Uma história que traz outras narrativas por trás, sempre interrompidas, mergulhando cada vez mais fundo no próprio ato de contar. Como uma boneca matriuska, sempre com camadas mais fundas, O livro de Corinthia (Cepe Editora, 117 páginas), romance do escritor e cineasta pernambucano Fernando Monteiro é um hábil jogo sobre a própria literatura e os efeitos de narrar. Um dos premiados do Prêmio Pernambuco de Literatura, ele volta a publicar um romance depois de oito anos do seu último livro no gênero, As confissões de Lúcio.
O livro de Corinthia é uma obra assim, fragmentada, mas engenhosamente montada nessas suas frações. O enredo, se é que é possível defini-lo sem excessivas reduções, é o seguinte: um escritor cego recebe a sua nova secretária, Corinthia, que passa a datilografar o romance que ele dita, repleta de voyeurismo – aqui, uma metáfora do próprio procedimento da literatura e do seu prazer cruel da observação (sempre feita mais de imaginação e seleção do que de realidade). Entre a narrativa que Methodio cria, as impressões de Corinthia sobre ele, uma história da escritora cubana Alba de Céspedes, surgem alterações da própria Corinthia no que lhe é ditado. Antes mera intermediária dessa mensagem, ela começa a criar um livro – completamente arbitrário e quase caótico – distinto do que ouve.
A personagem de Corinthia, de uma forma quase sutil, faz parte do universo do personagem Lúcio Graumann, desconhecido escritor criado por Fernando para ser o primeiro Prêmio Nobel da Literatura nascido no Brasil. Em um texto no jornal Rascunho, ele fala de um possível manuscrito perdido de Graumann e da amizade dele com uma certa C., que viria a se tornar Corinthia. O livro seria, então, esse texto perdido de Graumann?

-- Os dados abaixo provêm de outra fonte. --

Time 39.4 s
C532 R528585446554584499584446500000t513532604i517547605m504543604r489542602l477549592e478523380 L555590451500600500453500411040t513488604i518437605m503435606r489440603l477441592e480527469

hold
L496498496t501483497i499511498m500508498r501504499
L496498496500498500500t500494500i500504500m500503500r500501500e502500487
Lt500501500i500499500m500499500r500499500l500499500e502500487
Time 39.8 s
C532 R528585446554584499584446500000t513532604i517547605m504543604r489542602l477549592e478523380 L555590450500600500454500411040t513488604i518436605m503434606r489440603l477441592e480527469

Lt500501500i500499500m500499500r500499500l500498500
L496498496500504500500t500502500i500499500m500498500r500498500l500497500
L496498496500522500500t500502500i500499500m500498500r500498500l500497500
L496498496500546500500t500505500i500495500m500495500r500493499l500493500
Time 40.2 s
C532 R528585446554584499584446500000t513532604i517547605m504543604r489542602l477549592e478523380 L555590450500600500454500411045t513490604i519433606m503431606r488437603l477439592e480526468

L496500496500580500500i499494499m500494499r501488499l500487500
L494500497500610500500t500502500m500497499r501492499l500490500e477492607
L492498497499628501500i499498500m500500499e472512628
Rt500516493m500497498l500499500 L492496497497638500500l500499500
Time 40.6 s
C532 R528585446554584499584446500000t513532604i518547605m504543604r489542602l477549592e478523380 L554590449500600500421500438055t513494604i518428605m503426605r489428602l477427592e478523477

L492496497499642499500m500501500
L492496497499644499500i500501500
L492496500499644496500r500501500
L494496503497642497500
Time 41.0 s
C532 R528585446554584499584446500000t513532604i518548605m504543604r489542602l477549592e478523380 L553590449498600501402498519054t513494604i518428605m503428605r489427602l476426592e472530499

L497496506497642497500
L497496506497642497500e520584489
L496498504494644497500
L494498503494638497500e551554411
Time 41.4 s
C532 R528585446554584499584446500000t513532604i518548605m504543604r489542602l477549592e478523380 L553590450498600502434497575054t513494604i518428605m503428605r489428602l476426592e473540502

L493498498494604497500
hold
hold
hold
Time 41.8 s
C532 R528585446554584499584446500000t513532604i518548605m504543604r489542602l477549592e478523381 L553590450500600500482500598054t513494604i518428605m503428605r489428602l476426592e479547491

“De certa forma, O livro de Corinthia é feito das ruínas do que seria o último livro da trilogia de Graumann, que seria chamado A intrusa na sombra”, comenta o escritor. “Este é um livro com cortinas e cortes bruscos”. Cheio de fraturas, o romance parece sempre acontecer em paralelo ao que está sendo narrado, ponto para irromper na página. No entanto, sempre frustra, de modo engenhoso e sádico, os próprios caminhos naturais.
Fernando, na verdade, não está interessado em nada nessa fidelidade ou submissão de obra às vontades alheias. A sua principal crítica a literatura “contemporânea” é que, na verdade, dentro dela “as coisas que estão sendo contadas são exatamente as coisas que estão sendo contadas”. Não há nada por trás delas, para ele, e são os subterfúgios justamente o que interessam em O livro de Corinthia. “O final do livro é algo que se desfaz”, antecipa.